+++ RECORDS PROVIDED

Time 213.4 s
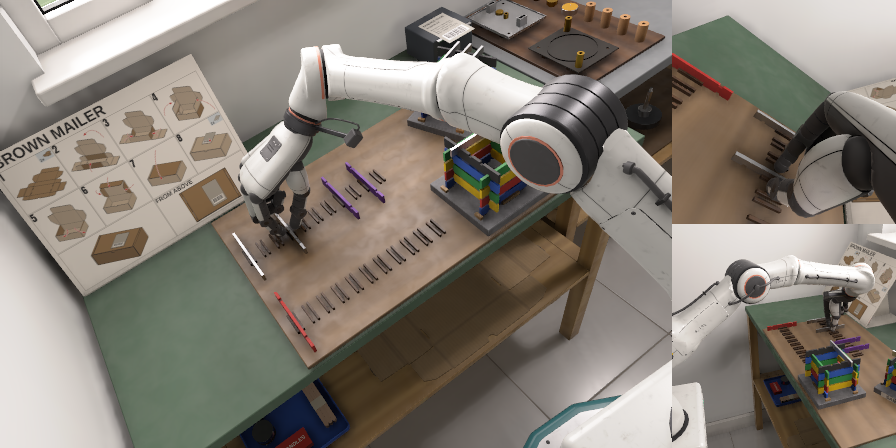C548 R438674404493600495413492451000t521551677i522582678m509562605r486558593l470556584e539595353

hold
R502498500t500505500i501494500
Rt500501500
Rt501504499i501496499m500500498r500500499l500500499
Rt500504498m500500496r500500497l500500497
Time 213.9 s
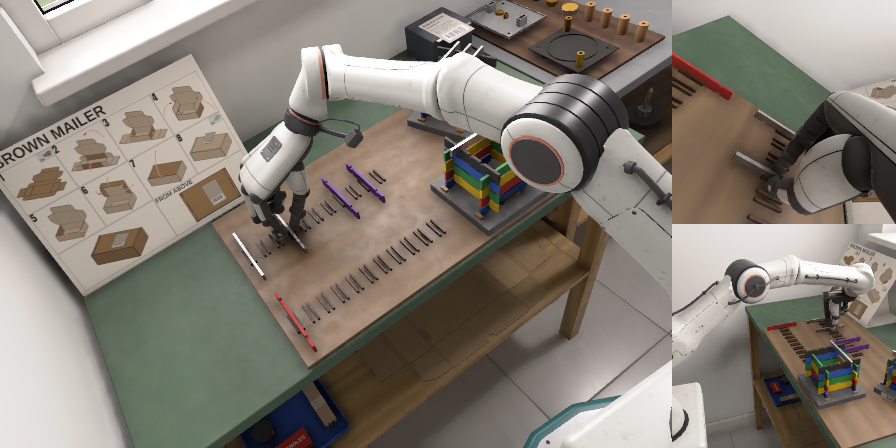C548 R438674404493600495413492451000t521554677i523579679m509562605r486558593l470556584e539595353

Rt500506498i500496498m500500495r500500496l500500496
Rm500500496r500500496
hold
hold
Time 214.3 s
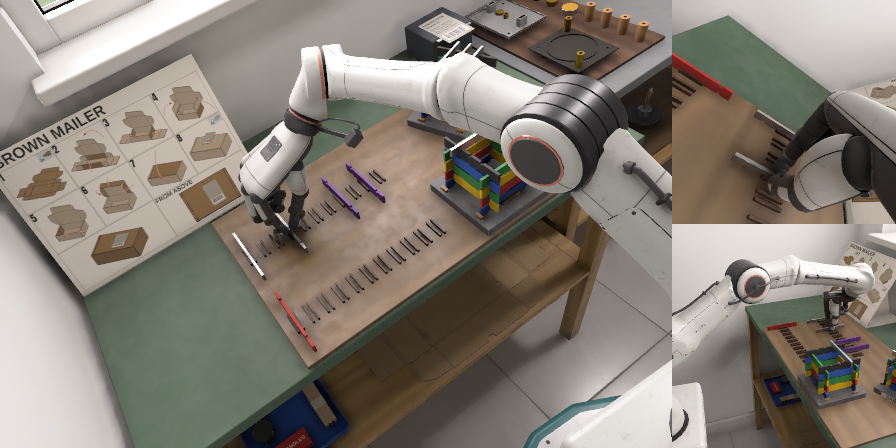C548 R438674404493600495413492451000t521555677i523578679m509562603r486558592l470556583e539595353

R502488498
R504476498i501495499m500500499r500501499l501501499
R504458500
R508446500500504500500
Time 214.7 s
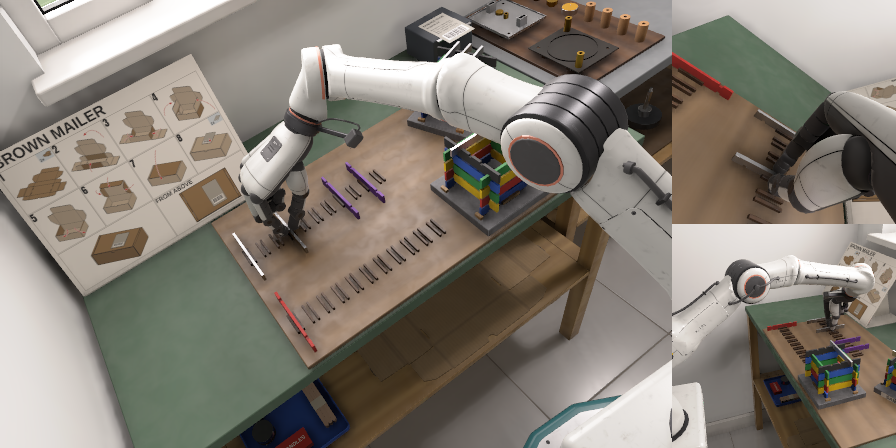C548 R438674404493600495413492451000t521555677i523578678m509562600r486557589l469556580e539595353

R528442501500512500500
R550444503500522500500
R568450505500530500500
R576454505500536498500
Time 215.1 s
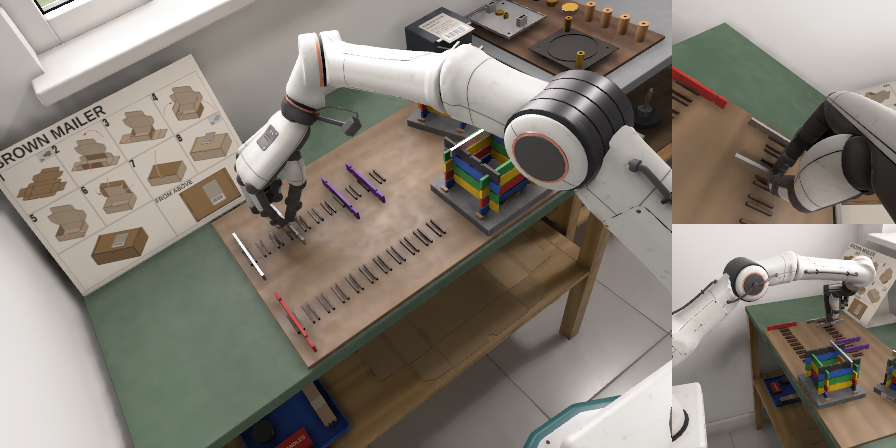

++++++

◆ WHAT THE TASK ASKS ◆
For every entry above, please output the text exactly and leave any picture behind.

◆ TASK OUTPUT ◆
Time 213.4 s
C548 R438674404493600495413492451000t521551677i522582678m509562605r486558593l470556584e539595353

hold
R502498500t500505500i501494500
Rt500501500
Rt501504499i501496499m500500498r500500499l500500499
Rt500504498m500500496r500500497l500500497
Time 213.9 s
C548 R438674404493600495413492451000t521554677i523579679m509562605r486558593l470556584e539595353

Rt500506498i500496498m500500495r500500496l500500496
Rm500500496r500500496
hold
hold
Time 214.3 s
C548 R438674404493600495413492451000t521555677i523578679m509562603r486558592l470556583e539595353

R502488498
R504476498i501495499m500500499r500501499l501501499
R504458500
R508446500500504500500
Time 214.7 s
C548 R438674404493600495413492451000t521555677i523578678m509562600r486557589l469556580e539595353

R528442501500512500500
R550444503500522500500
R568450505500530500500
R576454505500536498500
Time 215.1 s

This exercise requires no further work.